Form 8-K

UNITED STATES

SECURITIES AND EXCHANGE COMMISSION

WASHINGTON, D.C. 20549

 


FORM 8-K

CURRENT REPORT

PURSUANT TO SECTION 13 OR 15(d) OF THE

SECURITIES EXCHANGE ACT OF 1934

Date of Report (Date of earliest event reported): October 15, 2007

HILL INTERNATIONAL, INC.

(Exact Name of Registrant as Specified in Charter)

 

Delaware   000-50781   20-0953973

(State or Other Jurisdiction

of Incorporation)

 

(Commission

File Number)

 

(IRS Employer

Identification No.)

 

303 Lippincott Centre, Marlton, NJ   08053
(Address of Principal Executive Offices)   (Zip Code)

Registrant’s telephone number, including area code: (856) 810-6200

 

 


(Former Name or Former Address, if Changed Since Last Report)

Check the appropriate box below if the Form 8-K filing is intended to simultaneously satisfy the filing obligation of the registrant under any of the following provisions (see General Instruction A.2. below):

 

¨ Written communications pursuant to Rule 425 under the Securities Act (17 CFR 230.425)

 

¨ Soliciting material pursuant to Rule 14a-12 under the Exchange Act (17 CFR 240.14a-12)

 

¨ Pre-commencement communications pursuant to Rule 14d-2(b) under the Exchange Act (17 CFR 240.14d-2(b))

 

¨ Pre-commencement communications pursuant to Rule 13e-4(c) under the Exchange Act (17 CFR 240.13e-4(c))

 



Item 1.01 Entry into a Material Definitive Agreement.

On October 15, 2007, Hill International, Inc. (the “Company”) amended its credit facility with LaSalle Bank N.A. (“LaSalle Bank”) pursuant to a First Amendment to Loan and Security Agreement (the “Amendment”). The following paragraph summarizes some of the terms and provisions of the Amendment. The summary does not completely describe the Amendment. The Amendment is attached as Exhibit 10.14 to this Current Report on Form 8-K.

The Amendment amends the Company’s credit facility with LaSalle Bank by, without limitation, (1) increasing the secured revolving credit facility from $25.0 million to $35.0 million; (2) increasing the letter of credit subfacility from $10.0 million to $20.0 million; (3) extending the term of the facility by one year, to January 1, 2011; and (4) increasing the amount of the minimum net worth that the Company covenants to maintain from $35,000,000 to $45,000,000.

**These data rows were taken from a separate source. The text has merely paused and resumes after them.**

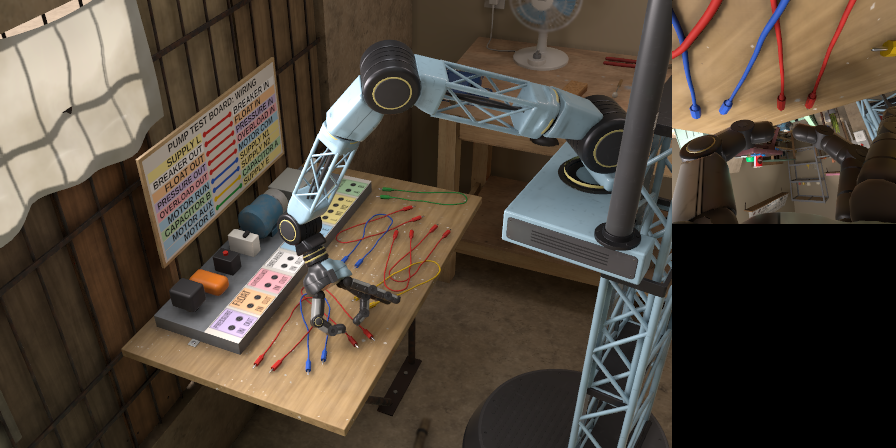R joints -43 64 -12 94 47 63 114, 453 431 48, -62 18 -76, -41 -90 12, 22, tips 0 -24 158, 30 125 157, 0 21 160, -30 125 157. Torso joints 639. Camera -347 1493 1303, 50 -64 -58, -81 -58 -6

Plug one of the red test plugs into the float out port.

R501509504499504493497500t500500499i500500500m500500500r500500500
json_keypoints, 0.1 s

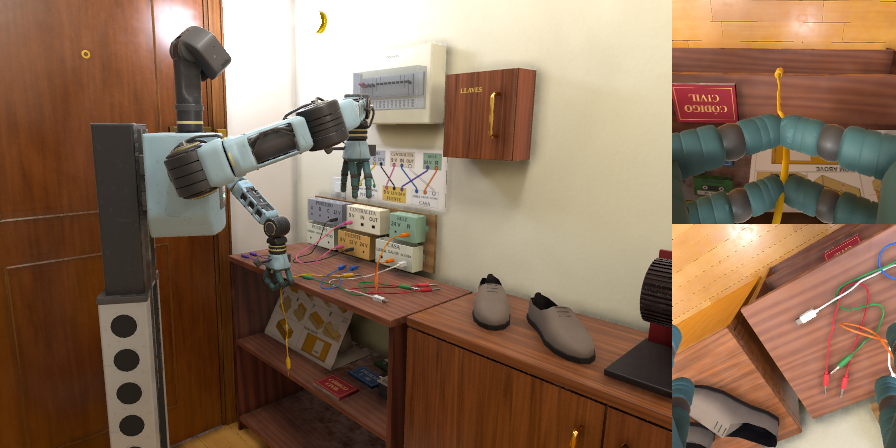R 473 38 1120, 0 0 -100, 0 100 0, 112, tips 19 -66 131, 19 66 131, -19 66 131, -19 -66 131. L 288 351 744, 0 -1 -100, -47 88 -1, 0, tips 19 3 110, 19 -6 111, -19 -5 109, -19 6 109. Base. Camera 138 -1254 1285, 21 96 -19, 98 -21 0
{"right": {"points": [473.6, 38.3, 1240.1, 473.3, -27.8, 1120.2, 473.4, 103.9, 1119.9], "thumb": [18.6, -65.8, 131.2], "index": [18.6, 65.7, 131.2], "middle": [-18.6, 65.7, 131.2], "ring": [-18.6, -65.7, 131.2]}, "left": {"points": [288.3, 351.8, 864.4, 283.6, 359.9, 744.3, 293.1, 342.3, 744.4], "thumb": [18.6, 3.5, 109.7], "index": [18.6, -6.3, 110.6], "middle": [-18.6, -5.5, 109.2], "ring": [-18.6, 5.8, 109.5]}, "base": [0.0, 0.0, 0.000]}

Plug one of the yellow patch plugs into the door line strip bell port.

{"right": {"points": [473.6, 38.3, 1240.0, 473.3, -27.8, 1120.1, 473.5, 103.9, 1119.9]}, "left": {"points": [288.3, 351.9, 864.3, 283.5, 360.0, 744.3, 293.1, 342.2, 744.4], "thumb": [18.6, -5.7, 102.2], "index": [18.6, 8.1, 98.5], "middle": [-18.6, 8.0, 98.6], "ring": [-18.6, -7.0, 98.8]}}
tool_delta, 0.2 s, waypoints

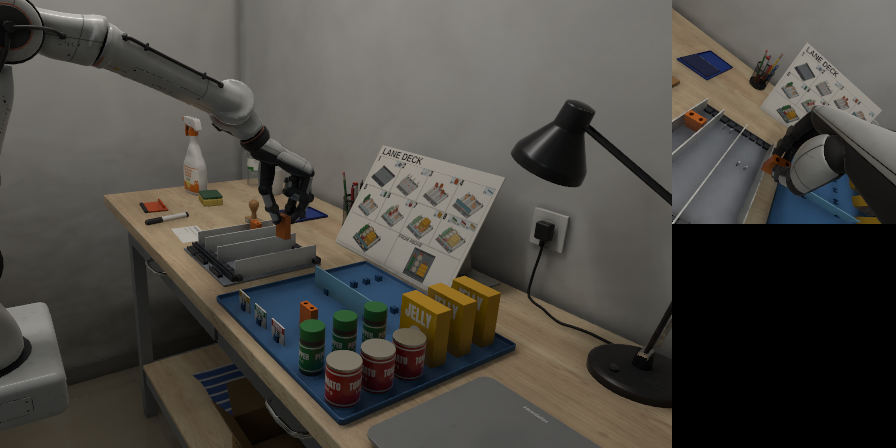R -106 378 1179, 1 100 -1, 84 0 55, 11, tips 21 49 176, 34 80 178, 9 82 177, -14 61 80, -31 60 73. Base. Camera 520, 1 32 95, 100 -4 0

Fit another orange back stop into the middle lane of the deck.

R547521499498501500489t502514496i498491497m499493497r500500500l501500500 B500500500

The Company is paying a fee of $10,000 to LaSalle Bank in connection with the effectiveness of the Amendment.

The Company entered the Loan and Security Agreement on December 18, 2006, and the Loan and Security Agreement was attached as Exhibit 10.1 to the Company’s Current Report on Form 8-K filed with the Securities and Exchange Commission on December 22, 2006.

 

Item 2.03 Creation of a Direct Financial Obligation or an Obligation under an Off- Balance Sheet Arrangement of a Registrant.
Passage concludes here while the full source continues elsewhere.